Tuesday, March 24, 2009

The growth of poverty

I have heard people say things to the effect that we, the relatively rich of the world, can't continue hogging the worlds resources.

I think this is a misunderstanding of the problem -- not that I do understand it, of course. However, the view from 20,000 feet looks something like:

- 50 years ago, say, there were about 1/2 as many people in the world.
- In the last 50 years, the amount of global wealth has grown a lot.
- In the rich parts of the world, the amount of wealth per person has grown and the growth of the population has stopped.
- In the poorer societies, the wealth of the society has grown, but the wealth per person has not. They have produced more people, not more wealth per person. [I claim that the wealth of the society must have grown, or these societies could not have increased their populations so dramatically.]

Hence I conclude that the problem is that there is something structurally wrong with poor societies that prevents them from bringing their people up from poverty.

In this light, it is actually worth asking why the richer societies have provided more wealth per person when the norm through history is to have large numbers of poor and a few rich people in most larger societies. It seems to me that a large part of the reason is possibly the migration of a reasonably technologically advanced society to a new continent. That by itself isn't enough to explain the difference though, since the US, for example, provides more for its people than Mexico.

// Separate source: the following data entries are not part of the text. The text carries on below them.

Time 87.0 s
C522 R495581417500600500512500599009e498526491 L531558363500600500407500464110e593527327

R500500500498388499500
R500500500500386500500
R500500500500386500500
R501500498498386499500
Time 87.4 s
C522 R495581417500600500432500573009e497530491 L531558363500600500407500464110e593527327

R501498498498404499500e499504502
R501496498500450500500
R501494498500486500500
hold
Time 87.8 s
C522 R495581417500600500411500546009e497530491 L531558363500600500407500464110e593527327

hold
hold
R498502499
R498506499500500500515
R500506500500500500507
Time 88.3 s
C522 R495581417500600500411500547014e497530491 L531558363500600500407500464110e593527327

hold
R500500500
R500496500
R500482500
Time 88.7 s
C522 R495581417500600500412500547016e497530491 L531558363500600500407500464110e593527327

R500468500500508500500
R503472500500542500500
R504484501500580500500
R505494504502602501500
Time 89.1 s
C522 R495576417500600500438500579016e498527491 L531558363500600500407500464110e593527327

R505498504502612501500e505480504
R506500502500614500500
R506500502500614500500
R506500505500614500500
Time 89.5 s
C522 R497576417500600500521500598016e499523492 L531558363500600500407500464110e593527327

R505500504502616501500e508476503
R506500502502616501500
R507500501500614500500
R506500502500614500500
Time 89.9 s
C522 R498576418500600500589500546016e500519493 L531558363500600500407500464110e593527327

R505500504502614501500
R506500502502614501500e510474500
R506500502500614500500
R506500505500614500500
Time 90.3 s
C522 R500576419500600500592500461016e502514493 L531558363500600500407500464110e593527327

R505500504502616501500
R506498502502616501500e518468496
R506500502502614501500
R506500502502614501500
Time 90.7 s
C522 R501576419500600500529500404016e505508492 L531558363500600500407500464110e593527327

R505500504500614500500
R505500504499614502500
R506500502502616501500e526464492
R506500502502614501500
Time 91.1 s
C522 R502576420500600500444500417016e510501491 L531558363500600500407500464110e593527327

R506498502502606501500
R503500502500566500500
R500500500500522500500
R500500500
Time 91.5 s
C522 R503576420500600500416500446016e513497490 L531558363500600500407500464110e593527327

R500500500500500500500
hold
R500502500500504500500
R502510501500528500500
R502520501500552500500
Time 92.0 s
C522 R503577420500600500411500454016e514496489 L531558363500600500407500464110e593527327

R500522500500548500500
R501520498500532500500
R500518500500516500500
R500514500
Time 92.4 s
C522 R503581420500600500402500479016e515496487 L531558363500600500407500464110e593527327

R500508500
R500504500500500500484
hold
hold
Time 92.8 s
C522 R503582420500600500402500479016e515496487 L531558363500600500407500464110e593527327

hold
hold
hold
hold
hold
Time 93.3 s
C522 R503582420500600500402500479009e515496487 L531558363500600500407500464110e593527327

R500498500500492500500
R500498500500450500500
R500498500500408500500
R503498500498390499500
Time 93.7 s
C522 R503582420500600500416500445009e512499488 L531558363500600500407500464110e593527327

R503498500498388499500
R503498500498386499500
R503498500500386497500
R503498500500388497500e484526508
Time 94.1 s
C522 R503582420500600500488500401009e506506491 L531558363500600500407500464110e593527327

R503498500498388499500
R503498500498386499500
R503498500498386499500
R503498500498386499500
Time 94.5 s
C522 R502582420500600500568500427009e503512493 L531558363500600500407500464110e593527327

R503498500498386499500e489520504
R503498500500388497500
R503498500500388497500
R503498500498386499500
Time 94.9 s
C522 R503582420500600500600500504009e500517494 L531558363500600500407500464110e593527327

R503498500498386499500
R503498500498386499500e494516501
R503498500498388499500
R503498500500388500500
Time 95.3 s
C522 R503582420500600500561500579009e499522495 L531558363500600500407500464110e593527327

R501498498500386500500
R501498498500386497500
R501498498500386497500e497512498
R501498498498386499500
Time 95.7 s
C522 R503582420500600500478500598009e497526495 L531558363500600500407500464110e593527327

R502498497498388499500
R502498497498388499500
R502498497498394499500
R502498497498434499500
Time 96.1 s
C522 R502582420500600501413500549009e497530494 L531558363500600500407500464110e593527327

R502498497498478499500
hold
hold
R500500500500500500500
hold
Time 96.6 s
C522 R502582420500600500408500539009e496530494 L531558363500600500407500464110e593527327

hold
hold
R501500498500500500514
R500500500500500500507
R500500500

Another idea is that of the labor movement, which forced the owners of the means of production to share the proceeds with their laborers.

In more recent history, much of the wealth in the rich societies has come about as a result of skilled labor. These skills tend to be rare, in that they can take years to develop and there tend to be relatively few people who develop any given set. As a result, the people who have the skills tend to be valuable to those that would employ them, resulting in high wages.

In other words, I suspect that a highly technological and specialized society will tend to produce wealth for a larger segment of the society due to the high value of the specialized skills needed to make it work and the high barrier to entry (the time required) to gain those skills.

Tuesday, March 17, 2009

Another guess

So here's another guess at a possible future ...

In the next two to four years, the world economy more or less claws its way back to not shrinking. The US grumbles, but the rest of the world has more trouble.

After a while (e.g. 2-5 years), either China or Pakistan goes unstable. There is widespread civil unrest in those countries. At some point, Pakistan and India go to war.

Then the middle east and north africa go unstable. This causes oil production, which was dropping already, to drop quite a lot.

That in turn, affects food production, which was barely keeping up with population growth, to drop. Asia and Africa see local fighting, of the Somali pirates and Darfur crisis variety in much larger amounts.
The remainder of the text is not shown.